Special for the Sports Business Journal


In one day, Hank Aaron did more for the campaign to stop using Native American names and mascots for sports teams than the 30 plus years that the campaign has been active.

As fans gathered for the All-Star Classic in Atlanta, Aaron stepped up to the platform that throwing out the first pitch gave him. He talked to the media about race and sport. This was not new for the man who had his own personal triumph of breaking Babe Ruth's career home run chilled by innumerable death threats and a barrage of hate mail. What was new was his statement that if the name "Braves" that he wore on his chest for decades was hurtful to many Native Americans, then it should be changed. He instantly became the most prominent athlete to take that position publicly.

I always found it incongruous that Ted Turner never really reacted when people confronted him about owning a team called the Braves that rallied around the Tomahawk Chop. Here was a man who brought the Soviets and Americans together for the Goodwill Games. He hired Hank Aaron, arguably baseball's most outspoken critic on racial issues, as a high-ranking executive for these same Braves. He donated $1 billion to the United Nations. Nothing in his personal or professional profile would conjure up a question about race other than the Braves.

I had been in that position myself. I played freshman basketball for the St. John's Redmen. My father coached those Redmen for 20 years, and was affectionately called "the Big Indian." He never had reason to question the nickname or the wooden Indian mascot.

That all changed late one evening in 1969 at Mama Leone's Restaurant, near the old Madison Square Garden. Whenever we were there to eat after a game, people would come up to my father to greet him or ask for an autograph. This night started no differently until an older man who appeared to be in his late 60s, like my father, asked if he could join us.

He told my father how much he admired him as a coach and as someone who helped to integrate basketball. (My father had signed Nat "Sweetwater" Clifton, the NBA's first black player, when he was the coach of the Knicks in 1950). We smiled until he added that these things made it particularly embarrassing that my father coached a team called the Redmen and was called "the Big Indian." The man was an Indian.

That was the first time that we had ever thought about what the "Redmen" meant. It began to conjure up memories of headlines: "Redmen on the Warpath;" and "Redmen Scalp Braves [Bradley]." The Braves even "hung the Redmen" once. Something was wrong with the picture.

Here was the man who helped integrate basketball being thought of as racially offensive. He died in 1970 and the issue persisted for another 20 years until St. John's, like other universities that came to understand, rid itself of the Indian symbols and name.

Too many haven't. More than40 colleges and universities and five professional teams, including the Braves, use Native American names and symbols. Would we think of calling teams names such the "Chicago Caucasians," the "Buffalo Blacks," or the "San Diego Jews?"

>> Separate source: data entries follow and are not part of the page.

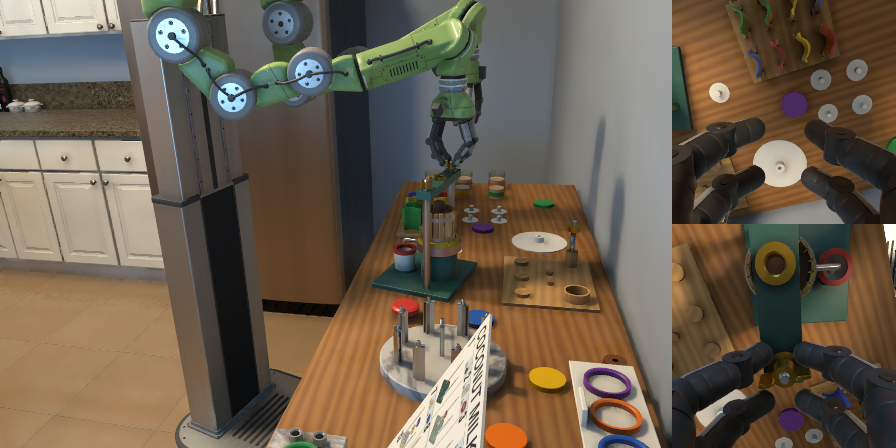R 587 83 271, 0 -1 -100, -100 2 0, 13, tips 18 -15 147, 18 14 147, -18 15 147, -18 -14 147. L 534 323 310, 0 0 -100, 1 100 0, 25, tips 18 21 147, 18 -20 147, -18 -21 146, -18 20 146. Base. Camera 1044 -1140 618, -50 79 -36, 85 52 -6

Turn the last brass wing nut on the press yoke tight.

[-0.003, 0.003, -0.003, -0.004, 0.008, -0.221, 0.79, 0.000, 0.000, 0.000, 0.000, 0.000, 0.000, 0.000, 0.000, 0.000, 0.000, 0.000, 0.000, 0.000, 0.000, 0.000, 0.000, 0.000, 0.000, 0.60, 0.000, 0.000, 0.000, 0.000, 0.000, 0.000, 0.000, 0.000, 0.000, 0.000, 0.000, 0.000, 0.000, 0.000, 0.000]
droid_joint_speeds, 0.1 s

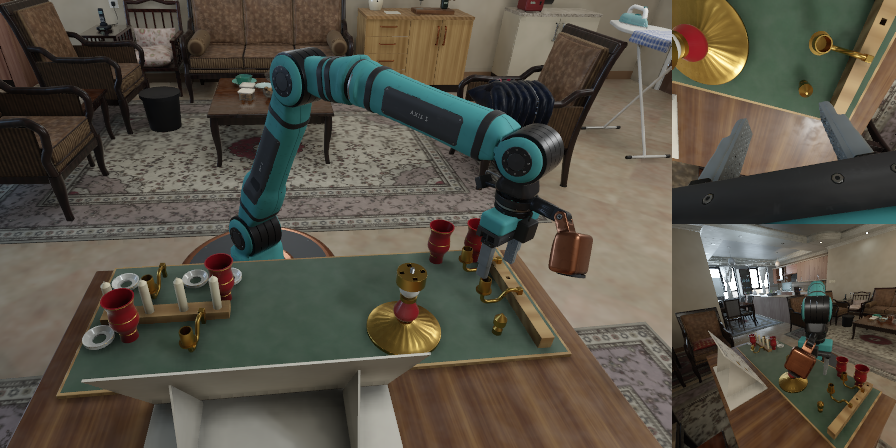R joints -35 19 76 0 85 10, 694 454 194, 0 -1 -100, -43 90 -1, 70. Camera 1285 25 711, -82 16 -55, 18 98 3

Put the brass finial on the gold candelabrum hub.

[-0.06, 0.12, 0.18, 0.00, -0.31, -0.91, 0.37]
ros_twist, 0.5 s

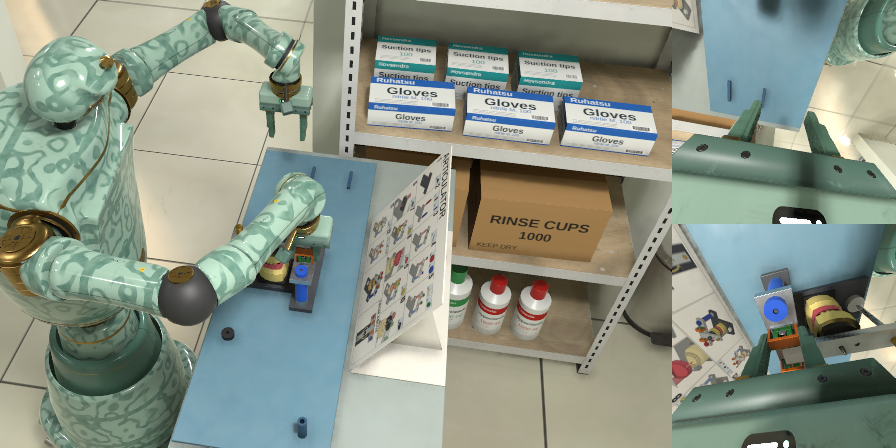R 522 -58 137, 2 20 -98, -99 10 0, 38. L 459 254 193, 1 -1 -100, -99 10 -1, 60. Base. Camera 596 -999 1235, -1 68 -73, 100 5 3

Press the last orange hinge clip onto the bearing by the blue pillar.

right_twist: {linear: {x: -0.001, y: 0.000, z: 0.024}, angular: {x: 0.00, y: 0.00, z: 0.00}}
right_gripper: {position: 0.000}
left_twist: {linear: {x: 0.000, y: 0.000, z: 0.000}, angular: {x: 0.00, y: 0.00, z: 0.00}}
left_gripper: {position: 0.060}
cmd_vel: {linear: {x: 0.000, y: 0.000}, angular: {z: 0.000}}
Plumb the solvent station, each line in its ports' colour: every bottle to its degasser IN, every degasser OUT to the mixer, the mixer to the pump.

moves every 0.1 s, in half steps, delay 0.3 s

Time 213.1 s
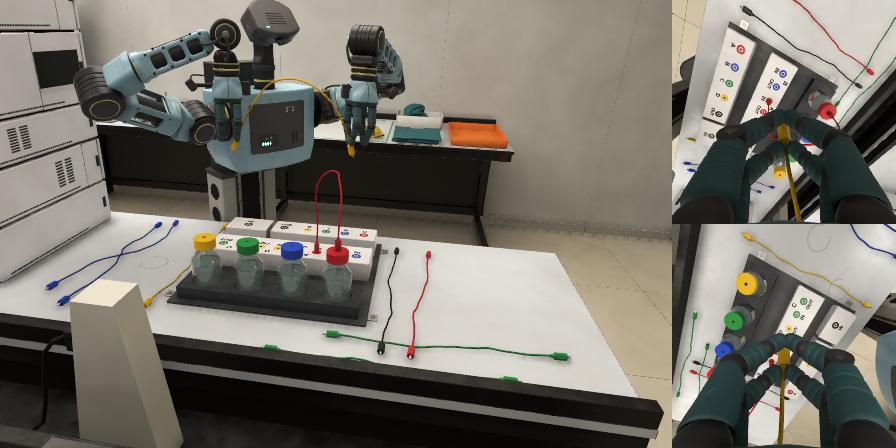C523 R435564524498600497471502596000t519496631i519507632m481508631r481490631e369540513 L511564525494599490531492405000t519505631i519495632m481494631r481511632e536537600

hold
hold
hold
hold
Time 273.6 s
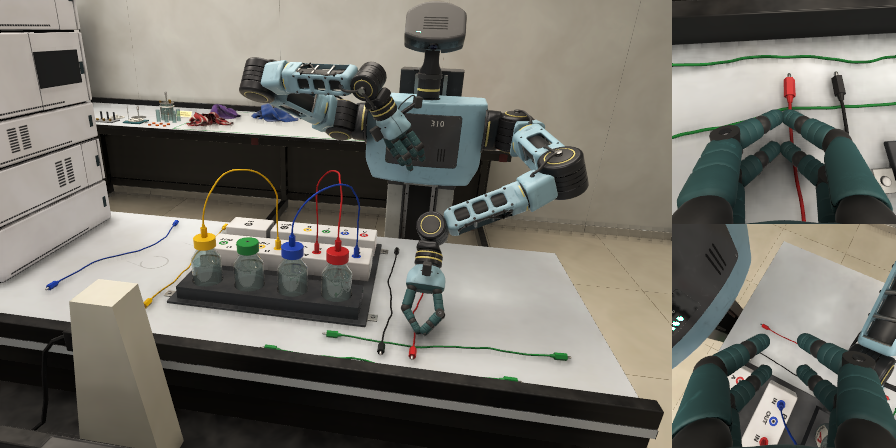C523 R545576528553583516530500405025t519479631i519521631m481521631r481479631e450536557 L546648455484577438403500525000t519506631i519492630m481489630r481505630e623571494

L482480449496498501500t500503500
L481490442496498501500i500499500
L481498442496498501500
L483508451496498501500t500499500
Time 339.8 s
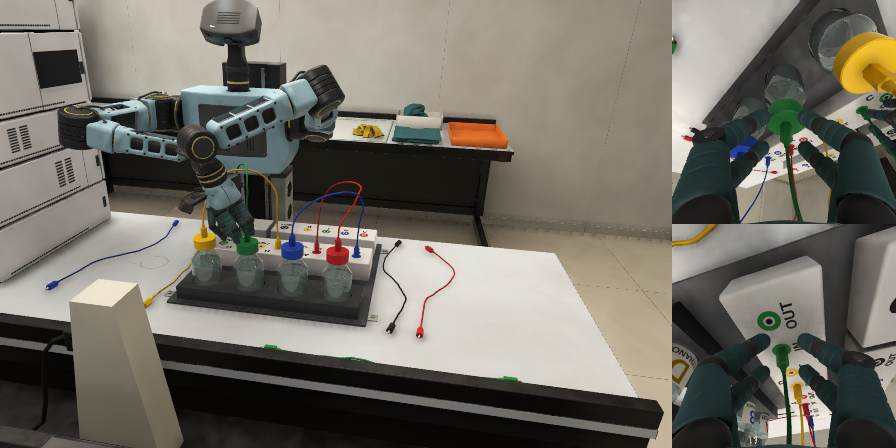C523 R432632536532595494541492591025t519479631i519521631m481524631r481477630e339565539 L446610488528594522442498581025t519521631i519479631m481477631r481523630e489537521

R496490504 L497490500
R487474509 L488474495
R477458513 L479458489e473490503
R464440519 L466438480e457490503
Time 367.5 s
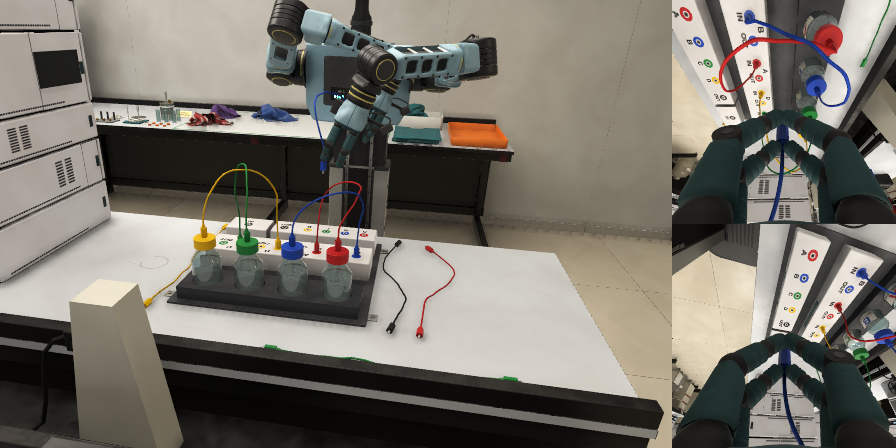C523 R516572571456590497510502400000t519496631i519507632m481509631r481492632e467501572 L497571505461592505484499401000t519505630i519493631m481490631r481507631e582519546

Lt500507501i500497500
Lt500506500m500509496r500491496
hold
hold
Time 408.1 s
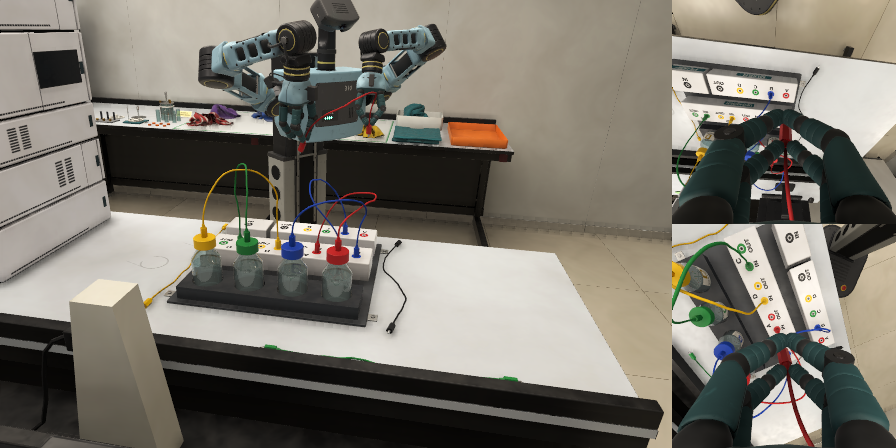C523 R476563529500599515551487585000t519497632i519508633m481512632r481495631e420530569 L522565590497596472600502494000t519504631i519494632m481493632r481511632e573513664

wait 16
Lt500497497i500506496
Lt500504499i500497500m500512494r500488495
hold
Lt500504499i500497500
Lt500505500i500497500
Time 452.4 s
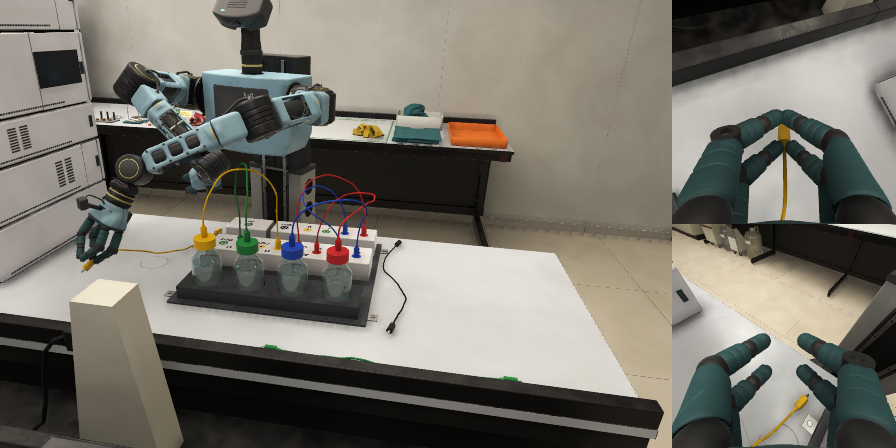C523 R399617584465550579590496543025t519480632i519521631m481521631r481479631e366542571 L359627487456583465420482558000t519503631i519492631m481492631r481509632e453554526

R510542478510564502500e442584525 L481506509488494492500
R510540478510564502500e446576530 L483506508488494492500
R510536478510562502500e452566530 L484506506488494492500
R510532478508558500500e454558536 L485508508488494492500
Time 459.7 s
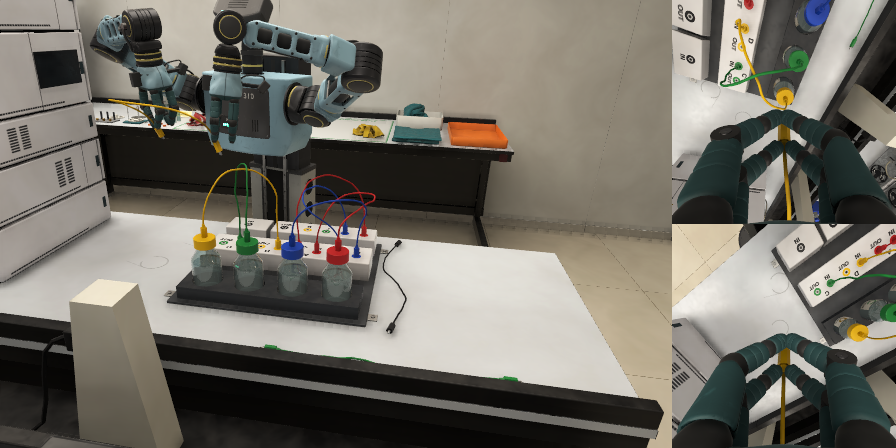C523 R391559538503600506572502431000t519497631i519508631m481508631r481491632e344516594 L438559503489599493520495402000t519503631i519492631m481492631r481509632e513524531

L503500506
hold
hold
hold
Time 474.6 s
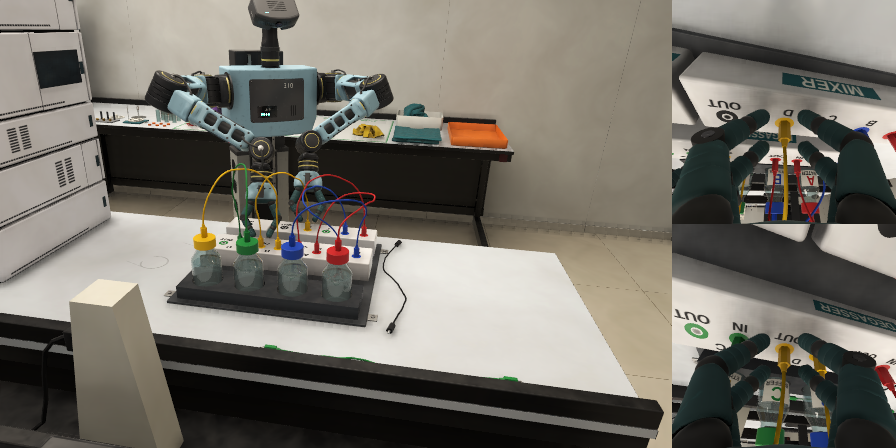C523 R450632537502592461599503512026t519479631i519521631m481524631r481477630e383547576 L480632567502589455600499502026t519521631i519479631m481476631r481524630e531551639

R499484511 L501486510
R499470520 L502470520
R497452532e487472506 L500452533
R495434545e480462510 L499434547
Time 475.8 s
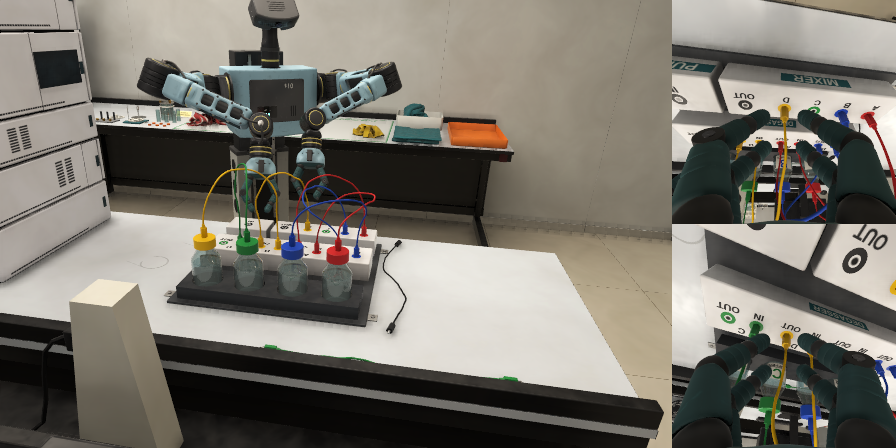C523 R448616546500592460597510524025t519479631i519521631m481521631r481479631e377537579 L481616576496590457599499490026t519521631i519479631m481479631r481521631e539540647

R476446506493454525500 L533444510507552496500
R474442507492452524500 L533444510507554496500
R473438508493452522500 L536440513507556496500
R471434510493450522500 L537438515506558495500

Could you imagine people mocking African Americans in black face at a game? Yet go to a game where there is a team with an Indian name and you will see fans with war paint on their faces. Is this not the equivalent to black face?

Although the thought of changing tradition is often painful, the sting of racism is always painful to its victims.

Supporters of maintaining the names and mascots generally claim that their use furthers our appreciation of Native American culture. They say that names are meant positively, that to be called a "Brave" is a compliment. There are even Native Americans who don't challenge that view.

Nonetheless, most Native Americans believe that campuses where Indian names and mascots are used can be hostile learning environments not only for Native American students, but all students of color and all students who care about racism. They have no doubt that this issue is about racism.

They insist that on most campuses where Native American symbols prevail, there are hardly any with a Native American studies department or serious attempts to recruit Native American students and faculty.

The fact that history has ignored the incredible pain we have inflicted on Native Americans does not now give us the right to ignore their largely muted call. Hank Aaron has given that call a new and powerful voice.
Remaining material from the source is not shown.